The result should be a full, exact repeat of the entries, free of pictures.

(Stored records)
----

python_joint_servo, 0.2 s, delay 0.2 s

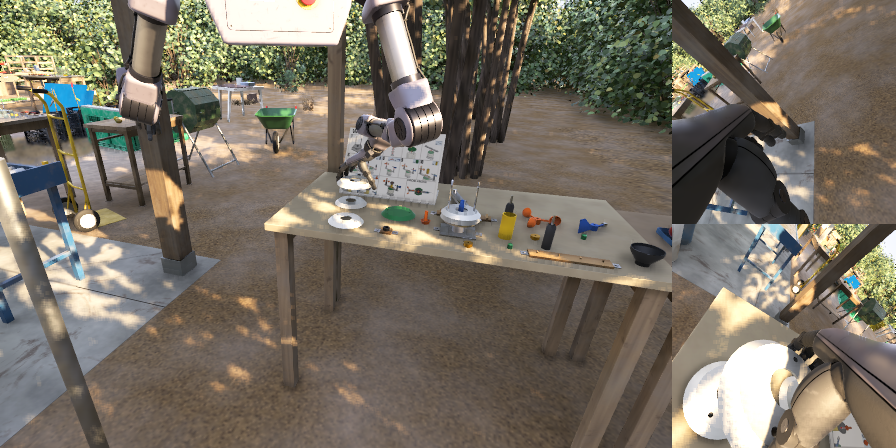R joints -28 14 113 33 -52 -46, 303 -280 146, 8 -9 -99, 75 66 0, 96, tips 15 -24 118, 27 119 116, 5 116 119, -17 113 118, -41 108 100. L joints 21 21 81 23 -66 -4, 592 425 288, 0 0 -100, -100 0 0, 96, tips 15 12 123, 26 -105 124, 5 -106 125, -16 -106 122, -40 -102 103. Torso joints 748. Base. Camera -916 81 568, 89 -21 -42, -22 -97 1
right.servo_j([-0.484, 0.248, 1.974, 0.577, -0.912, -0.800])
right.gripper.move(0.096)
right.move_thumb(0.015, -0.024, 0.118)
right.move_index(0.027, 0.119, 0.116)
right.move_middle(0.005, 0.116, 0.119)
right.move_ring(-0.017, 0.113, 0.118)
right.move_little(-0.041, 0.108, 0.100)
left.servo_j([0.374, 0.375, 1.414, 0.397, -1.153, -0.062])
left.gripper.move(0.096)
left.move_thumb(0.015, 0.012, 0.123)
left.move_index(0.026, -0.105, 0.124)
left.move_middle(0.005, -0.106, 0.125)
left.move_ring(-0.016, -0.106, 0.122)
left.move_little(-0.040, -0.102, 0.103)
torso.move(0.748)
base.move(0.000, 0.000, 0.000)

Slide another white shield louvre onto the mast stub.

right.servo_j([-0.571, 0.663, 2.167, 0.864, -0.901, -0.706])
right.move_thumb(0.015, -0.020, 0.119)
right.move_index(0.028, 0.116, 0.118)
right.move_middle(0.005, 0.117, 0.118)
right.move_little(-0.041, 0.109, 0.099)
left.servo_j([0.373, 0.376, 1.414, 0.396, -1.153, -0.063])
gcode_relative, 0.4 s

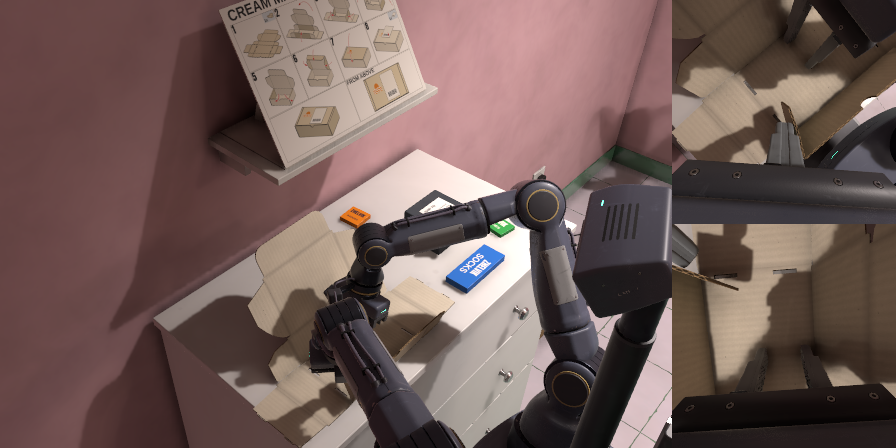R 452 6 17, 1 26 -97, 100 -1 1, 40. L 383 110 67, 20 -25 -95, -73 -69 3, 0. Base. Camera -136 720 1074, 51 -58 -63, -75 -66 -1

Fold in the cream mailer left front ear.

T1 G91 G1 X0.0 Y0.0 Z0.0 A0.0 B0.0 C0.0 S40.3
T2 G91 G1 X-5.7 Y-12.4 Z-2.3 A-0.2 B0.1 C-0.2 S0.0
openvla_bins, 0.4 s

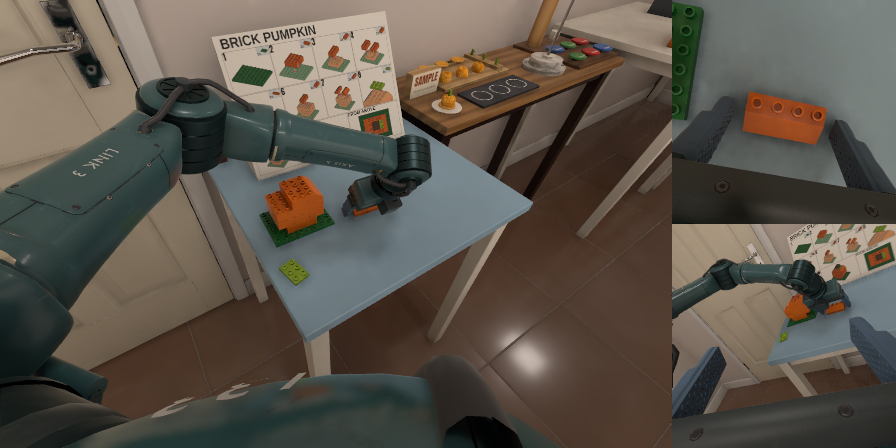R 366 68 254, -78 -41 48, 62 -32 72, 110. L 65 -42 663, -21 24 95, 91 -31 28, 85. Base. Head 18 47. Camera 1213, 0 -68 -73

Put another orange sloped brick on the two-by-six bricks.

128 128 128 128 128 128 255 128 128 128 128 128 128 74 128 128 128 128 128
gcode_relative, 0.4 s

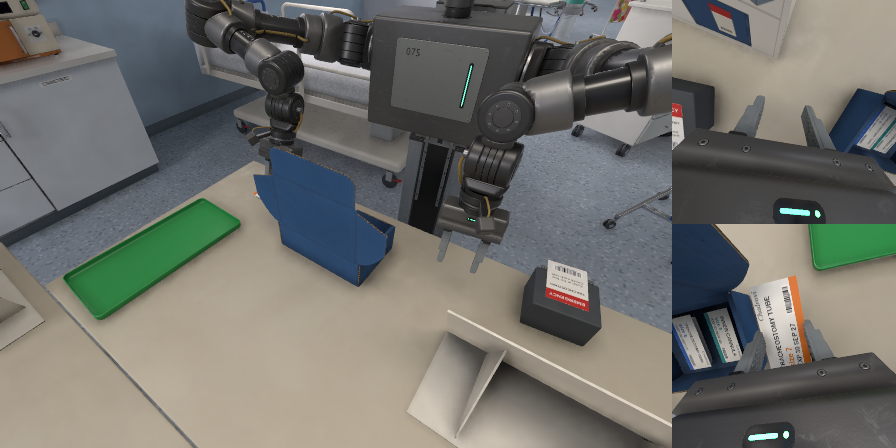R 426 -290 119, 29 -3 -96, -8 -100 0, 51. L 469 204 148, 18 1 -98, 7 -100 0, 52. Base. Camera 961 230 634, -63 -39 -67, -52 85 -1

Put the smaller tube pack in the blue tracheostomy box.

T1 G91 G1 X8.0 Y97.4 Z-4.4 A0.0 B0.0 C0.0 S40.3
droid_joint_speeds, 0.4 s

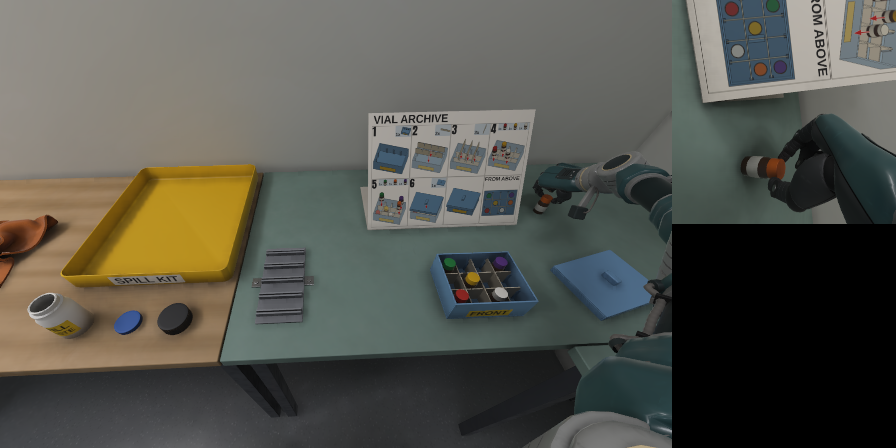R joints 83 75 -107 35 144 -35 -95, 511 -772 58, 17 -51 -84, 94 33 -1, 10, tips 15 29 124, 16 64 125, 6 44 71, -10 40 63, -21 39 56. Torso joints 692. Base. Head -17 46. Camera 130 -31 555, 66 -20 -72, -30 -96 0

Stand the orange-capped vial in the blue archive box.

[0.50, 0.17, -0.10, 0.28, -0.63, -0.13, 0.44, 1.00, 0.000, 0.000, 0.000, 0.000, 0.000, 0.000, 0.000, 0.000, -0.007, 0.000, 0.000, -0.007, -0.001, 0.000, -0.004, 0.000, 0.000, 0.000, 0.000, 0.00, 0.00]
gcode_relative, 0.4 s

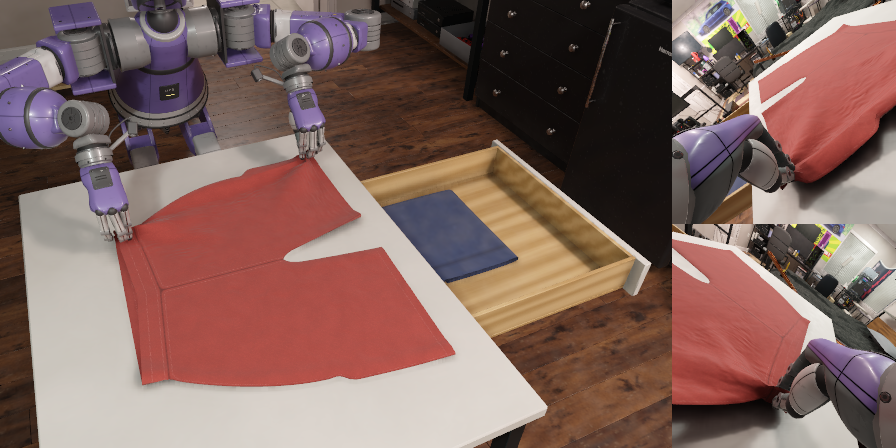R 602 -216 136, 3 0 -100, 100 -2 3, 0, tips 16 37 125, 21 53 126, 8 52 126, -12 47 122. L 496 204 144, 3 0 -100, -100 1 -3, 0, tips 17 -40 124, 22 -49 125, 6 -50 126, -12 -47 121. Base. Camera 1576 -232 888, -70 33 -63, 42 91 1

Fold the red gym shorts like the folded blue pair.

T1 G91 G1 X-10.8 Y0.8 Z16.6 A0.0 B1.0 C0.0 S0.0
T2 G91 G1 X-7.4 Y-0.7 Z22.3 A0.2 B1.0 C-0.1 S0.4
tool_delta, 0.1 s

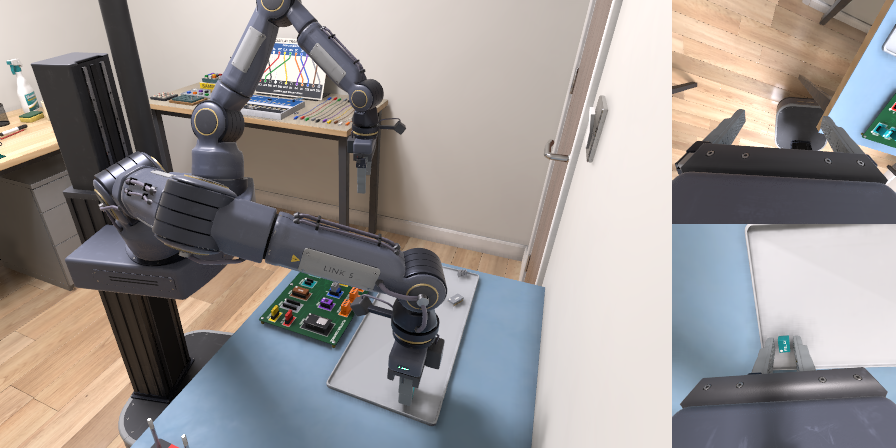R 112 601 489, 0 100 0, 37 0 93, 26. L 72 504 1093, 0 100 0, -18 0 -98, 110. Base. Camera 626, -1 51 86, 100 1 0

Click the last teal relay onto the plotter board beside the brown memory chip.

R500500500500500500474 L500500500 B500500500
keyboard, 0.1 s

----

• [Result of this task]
python_joint_servo, 0.2 s, delay 0.2 s

R joints -28 14 113 33 -52 -46, 303 -280 146, 8 -9 -99, 75 66 0, 96, tips 15 -24 118, 27 119 116, 5 116 119, -17 113 118, -41 108 100. L joints 21 21 81 23 -66 -4, 592 425 288, 0 0 -100, -100 0 0, 96, tips 15 12 123, 26 -105 124, 5 -106 125, -16 -106 122, -40 -102 103. Torso joints 748. Base. Camera -916 81 568, 89 -21 -42, -22 -97 1
right.servo_j([-0.484, 0.248, 1.974, 0.577, -0.912, -0.800])
right.gripper.move(0.096)
right.move_thumb(0.015, -0.024, 0.118)
right.move_index(0.027, 0.119, 0.116)
right.move_middle(0.005, 0.116, 0.119)
right.move_ring(-0.017, 0.113, 0.118)
right.move_little(-0.041, 0.108, 0.100)
left.servo_j([0.374, 0.375, 1.414, 0.397, -1.153, -0.062])
left.gripper.move(0.096)
left.move_thumb(0.015, 0.012, 0.123)
left.move_index(0.026, -0.105, 0.124)
left.move_middle(0.005, -0.106, 0.125)
left.move_ring(-0.016, -0.106, 0.122)
left.move_little(-0.040, -0.102, 0.103)
torso.move(0.748)
base.move(0.000, 0.000, 0.000)

Slide another white shield louvre onto the mast stub.

right.servo_j([-0.571, 0.663, 2.167, 0.864, -0.901, -0.706])
right.move_thumb(0.015, -0.020, 0.119)
right.move_index(0.028, 0.116, 0.118)
right.move_middle(0.005, 0.117, 0.118)
right.move_little(-0.041, 0.109, 0.099)
left.servo_j([0.373, 0.376, 1.414, 0.396, -1.153, -0.063])
gcode_relative, 0.4 s

R 452 6 17, 1 26 -97, 100 -1 1, 40. L 383 110 67, 20 -25 -95, -73 -69 3, 0. Base. Camera -136 720 1074, 51 -58 -63, -75 -66 -1

Fold in the cream mailer left front ear.

T1 G91 G1 X0.0 Y0.0 Z0.0 A0.0 B0.0 C0.0 S40.3
T2 G91 G1 X-5.7 Y-12.4 Z-2.3 A-0.2 B0.1 C-0.2 S0.0
openvla_bins, 0.4 s

R 366 68 254, -78 -41 48, 62 -32 72, 110. L 65 -42 663, -21 24 95, 91 -31 28, 85. Base. Head 18 47. Camera 1213, 0 -68 -73

Put another orange sloped brick on the two-by-six bricks.

128 128 128 128 128 128 255 128 128 128 128 128 128 74 128 128 128 128 128
gcode_relative, 0.4 s

R 426 -290 119, 29 -3 -96, -8 -100 0, 51. L 469 204 148, 18 1 -98, 7 -100 0, 52. Base. Camera 961 230 634, -63 -39 -67, -52 85 -1

Put the smaller tube pack in the blue tracheostomy box.

T1 G91 G1 X8.0 Y97.4 Z-4.4 A0.0 B0.0 C0.0 S40.3
droid_joint_speeds, 0.4 s

R joints 83 75 -107 35 144 -35 -95, 511 -772 58, 17 -51 -84, 94 33 -1, 10, tips 15 29 124, 16 64 125, 6 44 71, -10 40 63, -21 39 56. Torso joints 692. Base. Head -17 46. Camera 130 -31 555, 66 -20 -72, -30 -96 0

Stand the orange-capped vial in the blue archive box.

[0.50, 0.17, -0.10, 0.28, -0.63, -0.13, 0.44, 1.00, 0.000, 0.000, 0.000, 0.000, 0.000, 0.000, 0.000, 0.000, -0.007, 0.000, 0.000, -0.007, -0.001, 0.000, -0.004, 0.000, 0.000, 0.000, 0.000, 0.00, 0.00]
gcode_relative, 0.4 s

R 602 -216 136, 3 0 -100, 100 -2 3, 0, tips 16 37 125, 21 53 126, 8 52 126, -12 47 122. L 496 204 144, 3 0 -100, -100 1 -3, 0, tips 17 -40 124, 22 -49 125, 6 -50 126, -12 -47 121. Base. Camera 1576 -232 888, -70 33 -63, 42 91 1

Fold the red gym shorts like the folded blue pair.

T1 G91 G1 X-10.8 Y0.8 Z16.6 A0.0 B1.0 C0.0 S0.0
T2 G91 G1 X-7.4 Y-0.7 Z22.3 A0.2 B1.0 C-0.1 S0.4
tool_delta, 0.1 s

R 112 601 489, 0 100 0, 37 0 93, 26. L 72 504 1093, 0 100 0, -18 0 -98, 110. Base. Camera 626, -1 51 86, 100 1 0

Click the last teal relay onto the plotter board beside the brown memory chip.

R500500500500500500474 L500500500 B500500500
keyboard, 0.1 s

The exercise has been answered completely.